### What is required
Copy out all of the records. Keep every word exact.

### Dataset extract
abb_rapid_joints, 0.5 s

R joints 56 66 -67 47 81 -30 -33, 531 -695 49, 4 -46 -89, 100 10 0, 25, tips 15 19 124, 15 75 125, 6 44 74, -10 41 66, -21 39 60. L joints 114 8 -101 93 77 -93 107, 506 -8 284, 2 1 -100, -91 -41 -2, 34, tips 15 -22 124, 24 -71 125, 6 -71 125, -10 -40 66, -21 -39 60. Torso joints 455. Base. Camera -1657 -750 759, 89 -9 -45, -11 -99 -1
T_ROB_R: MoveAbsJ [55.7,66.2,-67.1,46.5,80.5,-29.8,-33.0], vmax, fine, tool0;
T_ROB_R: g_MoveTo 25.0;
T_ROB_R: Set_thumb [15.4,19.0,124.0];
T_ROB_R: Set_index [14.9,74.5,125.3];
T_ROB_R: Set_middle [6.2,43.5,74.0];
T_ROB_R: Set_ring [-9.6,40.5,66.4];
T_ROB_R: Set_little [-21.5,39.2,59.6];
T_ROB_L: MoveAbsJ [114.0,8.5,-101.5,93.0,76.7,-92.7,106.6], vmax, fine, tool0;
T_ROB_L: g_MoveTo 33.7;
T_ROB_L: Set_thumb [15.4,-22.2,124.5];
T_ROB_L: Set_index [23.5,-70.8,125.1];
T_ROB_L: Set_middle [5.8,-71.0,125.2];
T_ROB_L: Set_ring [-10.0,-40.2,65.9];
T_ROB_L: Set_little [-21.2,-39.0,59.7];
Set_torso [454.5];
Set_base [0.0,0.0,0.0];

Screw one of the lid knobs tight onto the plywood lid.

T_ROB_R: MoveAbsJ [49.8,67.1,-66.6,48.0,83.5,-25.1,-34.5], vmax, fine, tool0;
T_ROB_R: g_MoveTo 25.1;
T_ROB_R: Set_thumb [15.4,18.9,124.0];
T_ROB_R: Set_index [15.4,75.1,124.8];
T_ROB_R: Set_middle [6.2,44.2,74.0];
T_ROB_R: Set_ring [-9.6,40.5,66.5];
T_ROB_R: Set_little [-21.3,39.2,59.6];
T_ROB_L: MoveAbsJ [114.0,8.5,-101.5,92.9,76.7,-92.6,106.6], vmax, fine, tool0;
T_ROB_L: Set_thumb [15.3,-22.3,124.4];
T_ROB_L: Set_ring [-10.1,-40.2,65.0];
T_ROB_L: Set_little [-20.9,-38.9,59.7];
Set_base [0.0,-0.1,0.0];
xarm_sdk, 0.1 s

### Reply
abb_rapid_joints, 0.5 s

R joints 56 66 -67 47 81 -30 -33, 531 -695 49, 4 -46 -89, 100 10 0, 25, tips 15 19 124, 15 75 125, 6 44 74, -10 41 66, -21 39 60. L joints 114 8 -101 93 77 -93 107, 506 -8 284, 2 1 -100, -91 -41 -2, 34, tips 15 -22 124, 24 -71 125, 6 -71 125, -10 -40 66, -21 -39 60. Torso joints 455. Base. Camera -1657 -750 759, 89 -9 -45, -11 -99 -1
T_ROB_R: MoveAbsJ [55.7,66.2,-67.1,46.5,80.5,-29.8,-33.0], vmax, fine, tool0;
T_ROB_R: g_MoveTo 25.0;
T_ROB_R: Set_thumb [15.4,19.0,124.0];
T_ROB_R: Set_index [14.9,74.5,125.3];
T_ROB_R: Set_middle [6.2,43.5,74.0];
T_ROB_R: Set_ring [-9.6,40.5,66.4];
T_ROB_R: Set_little [-21.5,39.2,59.6];
T_ROB_L: MoveAbsJ [114.0,8.5,-101.5,93.0,76.7,-92.7,106.6], vmax, fine, tool0;
T_ROB_L: g_MoveTo 33.7;
T_ROB_L: Set_thumb [15.4,-22.2,124.5];
T_ROB_L: Set_index [23.5,-70.8,125.1];
T_ROB_L: Set_middle [5.8,-71.0,125.2];
T_ROB_L: Set_ring [-10.0,-40.2,65.9];
T_ROB_L: Set_little [-21.2,-39.0,59.7];
Set_torso [454.5];
Set_base [0.0,0.0,0.0];

Screw one of the lid knobs tight onto the plywood lid.

T_ROB_R: MoveAbsJ [49.8,67.1,-66.6,48.0,83.5,-25.1,-34.5], vmax, fine, tool0;
T_ROB_R: g_MoveTo 25.1;
T_ROB_R: Set_thumb [15.4,18.9,124.0];
T_ROB_R: Set_index [15.4,75.1,124.8];
T_ROB_R: Set_middle [6.2,44.2,74.0];
T_ROB_R: Set_ring [-9.6,40.5,66.5];
T_ROB_R: Set_little [-21.3,39.2,59.6];
T_ROB_L: MoveAbsJ [114.0,8.5,-101.5,92.9,76.7,-92.6,106.6], vmax, fine, tool0;
T_ROB_L: Set_thumb [15.3,-22.3,124.4];
T_ROB_L: Set_ring [-10.1,-40.2,65.0];
T_ROB_L: Set_little [-20.9,-38.9,59.7];
Set_base [0.0,-0.1,0.0];
xarm_sdk, 0.1 s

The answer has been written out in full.